WARNING: the background info is pretty long. Skip to the bottom if you think you need the question before the background info. Appreciate the time this is gonna take!
I've been all over the web (read google) and I have not found a good answer. YES, there are plenty of links and references to the Mnesia documentation on the erlang.org site but even those links suffer from version-itis.
So in the simplest case where the node() you are currently connected to is the same as the owner of the table set then the backup/restore is going to work. For example:
$ erl -sname mydatabase
> mnesia:start().
> mnesia:create_schema(...).
> mnesia:create_table(...).
> mnesia:backup("/tmp/backup.bup").
> mnesia:restore("/tmp/backup.bup", [{default_op, recreate_tables}]).
Hey this works great!
However, if the database is actually running on a remote node() or a remote node() on a remote mating then you have to initiate the backup this way:
$ erl -sname mydbadmin
> rpc:call(mydatabase@host, mnesia, backup, ["/tmp/backup.bup"]).

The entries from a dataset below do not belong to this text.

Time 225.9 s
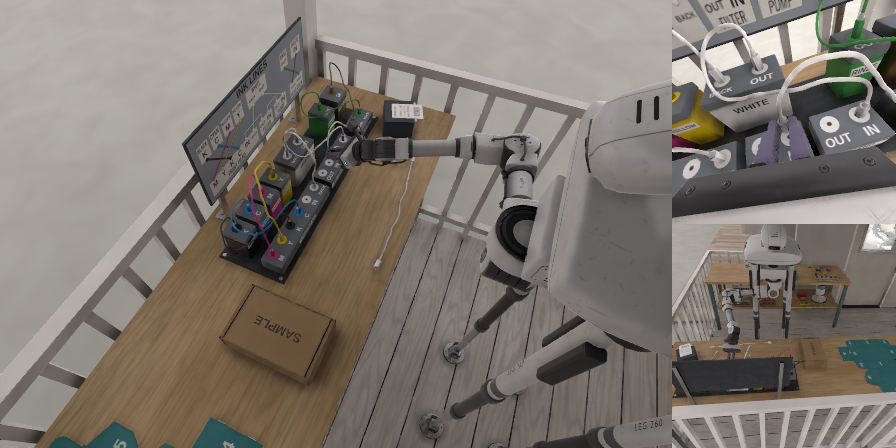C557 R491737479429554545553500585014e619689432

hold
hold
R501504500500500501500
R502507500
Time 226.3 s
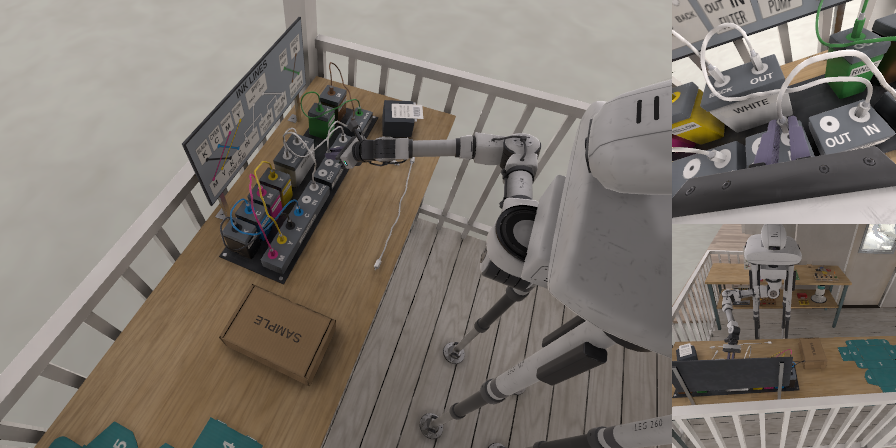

> rpc:call(mydatabase@host, mnesia, restore, ["/tmp/backup.bup", [{default_op, recreate_tables}]]).
Of course this was simple too. Now here are the tricky things....
- Let's say that you are taking daily backups. And you mnesia database server dies and you are forced to replace the hardware. If you want to restore the DB as-is then you need to name the NEW hardware with the same name that it had previously and you also need to name the nodes the same.
- if you want to change the name of the hardware and/or the node()... or you want to restore on a different machine, then you need to go through the node_change process. (described here and in the mnesia docs)
But here is where things get complicated. While acquaintances of mine, who are erlang and mnesia experts suggest that mnesia's replication is severely flawed and that you should not use it (there are currently no alternatives that I know of and what are the chances that you are going to implement better version; not likely)
So you have two nodes() that are replicating ram and disc based tables. You have been maintaining a policy of backing up the database regularly with the standard backup using the default BackupMod. And one day a manager asks you to verify the backups. Only when you attempt to restore the database you get:
{atomic,[]}
And according to the documentation this means that there were no errors... and yet no tables were restored.
Not wanting to run the change_node procedure you remember that the node() and hostname must match so you change the hostname and the -sname param to match the machine where the data was backed up. This time however you get a strange error:
{aborted,{'EXIT',{aborted,{bad_commit,{missing_lock,mydatabase@otherhost}}}}}
Still not wanting to run the change_node procedure I quickly clone restore my server so that I have two similar machines. I name then appropriately to match the production servers. And I begin the restore process. Eureka! I now have real working data on the restore servers.
I'd like to say that this was the end of the road... but I have not asked a question yet and that the point of SO.... so here it is?
QUESTION: if I want to restore a backup which was taken from a cluster of replicated mnesia nodes, how do I modify the file (similar to the change_node procedure) so that the other nodes are either ignored or removed from the backup?
Asked slightly differently: How do I restore a replicated-multi-node() mnesia database on a single node()?